12) Ending inventory in period 1: EI1 = BE + RP1 + OP1 - S1

13) Ending inventory in period 2: EI2 = EI1 + RP2 + OP2 - S2

14) Ending inventory in period 3: EI3 = EI2 + RP3 + OP3 - S3

We also need a set of constraints to model the situation that occurs when we produce less than we could have sold in periods 1, 2 and 3. When we produce less than we could have sold, we generate lost sales.

15) Lost Sales in period 1: LS1 = D1 - S1

16) Lost Sales in period 2: LS2 = D2 - S2

17) Lost Sales in period 3: LS3 = D3 - S3

Of course, all of the constraints have to be rewritten to put them in standard form for the linear program data input. That is shown in the computer input and output below.

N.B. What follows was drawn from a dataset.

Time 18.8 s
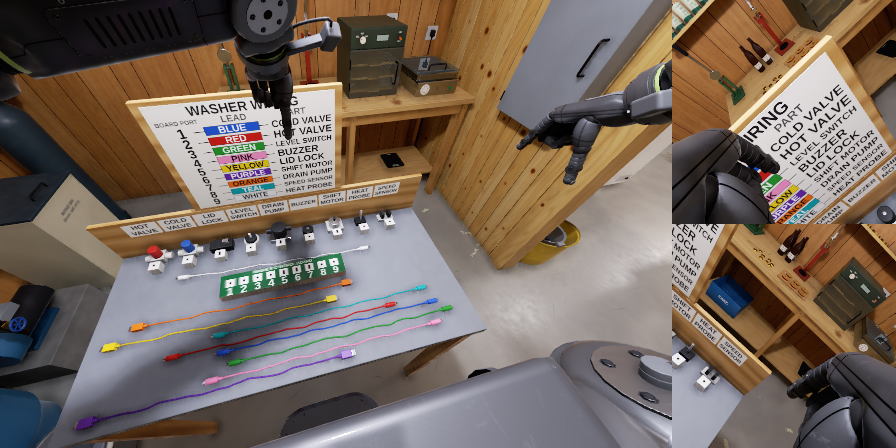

The computer output provides the solution values for the production planning decision and input variables, as well as rich sensitivity analysis information.


Printout 6.3.3


LINEAR PROGRAMMING PROBLEM

MAX 5S1+5S2+5.5S3-2.8RP1-2.9RP2-3RP3-3.36OP1-3.48OP2-3.6OP3-0.5EI1-0.5EI2-0.55EI

3-4LS1-4LS2-4LS3

S.T.

1) 1D1=500

2) 1D2=300

3) 1D3=400

4) 1RP1<250

5) 1RP2<300

6) 1RP3<300

7) 1OP1<100

8) 1OP2<100

9) 1OP3<125

10) 1BE=100

11) 1EI3>50

12) 1S1-1RP1-1OP1+1EI1-1BE=0

13) 1S2-1RP2-1OP2-1EI1+1EI2=0

14) 1S3-1RP3-1OP3-1EI2+1EI3=0

15) 1S1+1LS1-1D1=0

16) 1S2+1LS2-1D2=0

17) 1S3+1LS3-1D3=0

OPTIMAL SOLUTION

Objective Function Value = 2367.000

Variable Value Reduced Costs

-------------- --------------- ------------------

S1 450.000 0.000

S2 300.000 0.000

S3 400.000 0.000

RP1 250.000 0.000

RP2 300.000 0.000

RP3 300.000 0.000

OP1 100.000 0.000

OP2 25.000 0.000

OP3 125.000 0.000

EI1 0.000 6.020

EI2 25.000 0.000

EI3 50.000 0.000

LS1 50.000 0.000

LS2 0.000 5.520

LS3 0.000 5.520

BE 100.000 0.000

D1 500.000 0.000

D2 300.000 0.000

D3 400.000 0.000

Constraint Slack/Surplus Dual Prices

-------------- --------------- ------------------

1 0.000 -4.000

2 0.000 1.520

3 0.000 1.520

4 0.000 6.200

5 0.000 0.580

6 0.000 0.980

7 0.000 5.640

8 75.000 0.000

9 0.000 0.380

10 0.000 9.000

11 0.000 -4.530

12 0.000 9.000

13 0.000 3.480

14 0.000 3.980

15 0.000 -4.000

16 0.000 1.520

17 0.000 1.520

OBJECTIVE COEFFICIENT RANGES

Variable Lower Limit Current Value Upper Limit

------------ --------------- --------------- ---------------

S1 -0.640 5.000 No Upper Limit

S2 -0.520 5.000 No Upper Limit

S3 -0.020 5.500 No Upper Limit

RP1 -9.000 -2.800 No Upper Limit

RP2 -3.480 -2.900 No Upper Limit

RP3 -3.980 -3.000 No Upper Limit

OP1 -9.000 -3.360 No Upper Limit

OP2 -9.000 -3.480 -3.100

OP3 -3.980 -3.600 No Upper Limit

EI1 No Lower Limit -0.500 5.520

EI2 -6.020 -0.500 -0.120

EI3 No Lower Limit -0.550 3.980

LS1 No Lower Limit -4.000 1.640

LS2 No Lower Limit -4.000 1.520

LS3 No Lower Limit -4.000 1.520

BE No Lower Limit 0.000 No Upper Limit

D1 No Lower Limit 0.000 No Upper Limit

D2 No Lower Limit 0.000 No Upper Limit

D3 No Lower Limit 0.000 No Upper Limit

RIGHT HAND SIDE RANGES

Constraint Lower Limit Current Value Upper Limit

------------ --------------- --------------- ---------------

1 450.000 500.000 No Upper Limit

2 275.000 300.000 375.000

3 375.000 400.000 475.000

4 0.000 250.000 300.000

5 225.000 300.000 325.000

6 225.000 300.000 325.000

7 0.000 100.000 150.000

8 25.000 100.000 No Upper Limit

9 50.000 125.000 150.000

10 0.000 100.000 150.000

11 25.000 50.000 125.000

12 -450.000 0.000 50.000

13 -75.000 0.000 25.000

14 -75.000 0.000 25.000

15 -50.000 0.000 No Upper Limit

16 -25.000 0.000 75.000

17 -25.000 0.000 75.000

By now we have worked a product mix problem, a clinic patient mix problem, a couple of financial planning problems, a scheduling problem and a production planning problem. I do hope you are beginning to appreciate the wide range of applications for linear programming. In the next two modules we examine some additional extensions.